First strain of gonnorrhea which is resistant to all antibiotics has been discovered by scientists...
IMHO we are poised to see more and more of this - highly resistant, super-guerilla bacteria and fungi, species crossing , wildly mutating pathogens of all kinds...
So, what can we do/are we doing, as ancestral eaters striving to live an evolutionarily informed way of life?
And how might this help us to quite literally, SURVIVE?
http://www.who.int/mediacentre/factsheets/fs194/en/
http://www.pbs.org/wgbh/evolution/library/10/4/l_104_03.html
http://en.wikipedia.org/wiki/Antibiotic_resistance
EDIT: OK, I have been trying to edit this on and off for about 1.5 hours, but my laptop was having problems...
Although this question was couched in the announcement that we now have an untreatable strain of gonnorrhea, the question is meant to be much larger than that. For instance, STD's/STI's are just one area of infectious disease.
The larger view and question is: As a person who is presumably committed to an ancestral lifestyle, which includes ancestral eating as an important foundation, is there something/anything about this lifestyle that you see as protective relative to the many increasingly threatening and new infectious diseases I'd project are instore for us in the future, as well as, other threats?
Here's a part of my answer.I see commiting to a paleo lifestyle as by its very nature fostering a much more intentional way of life. What does intentional mean? It means that we are, in my view, forced to be much more present in the moment to make the choices we have to make in an environment and culture(s) which do not at all naturally support these choices.It means knee jerk responses don't work for this way of life. And thus, I believe this lifestyle fosters a more thoughtful approach to life, all the way around and a striving for a postive balance, between the moment and the future.
Relative to survival, I remember a blogpost, but cannot remember the blog, which took a very hard hitting look at the ability of humans to respond in a disaster situation, such as the many, worldwide that we have seen in just the last year or so. The blogger posed the question and observation that just looking at obesity and morbid obesity in the face of situations such a a tsunami or severe hurricane, we see the cost of these conditions. We see the deadly limited capacity of a morbidly obese parent to swim any distance to save themselves or reach their drowning child. We see persons affected by multiple diseases of civilization who face exacerbation after exacerbation of severe illness, landing them in hospitals, which, more and more are quite the scary breeding grounds and transmission sites for antibiotic resistant infectious diseases.

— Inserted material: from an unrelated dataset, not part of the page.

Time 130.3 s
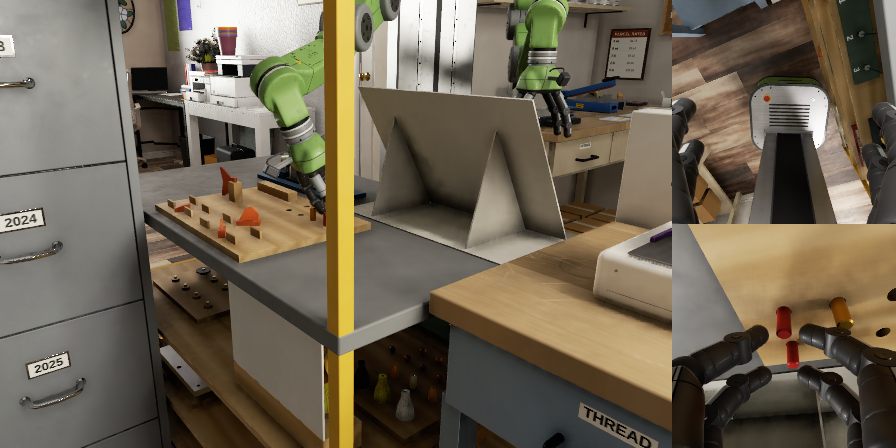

When we have brains that are not floating in a soup of O-6 and other neolithic agents of disease, beyond the avoidance of specific disease states, I believe that this, combined with the mindfulness of the committment to paleo life, actually has the power to change our brains and thus, on many levels and in many areas, change our choices and behavior. We create new neural pathways. As one of my favorite researcher/clinicans says: Brain develoment is USE DEPENDENT. Like traintracks, we use the neural pathways that are dug in the deepest. I believe that the ulitmate power of paleo is the making of new "tracks" which result in new behaviors and are also created by our repeatedly choosing new behaviors.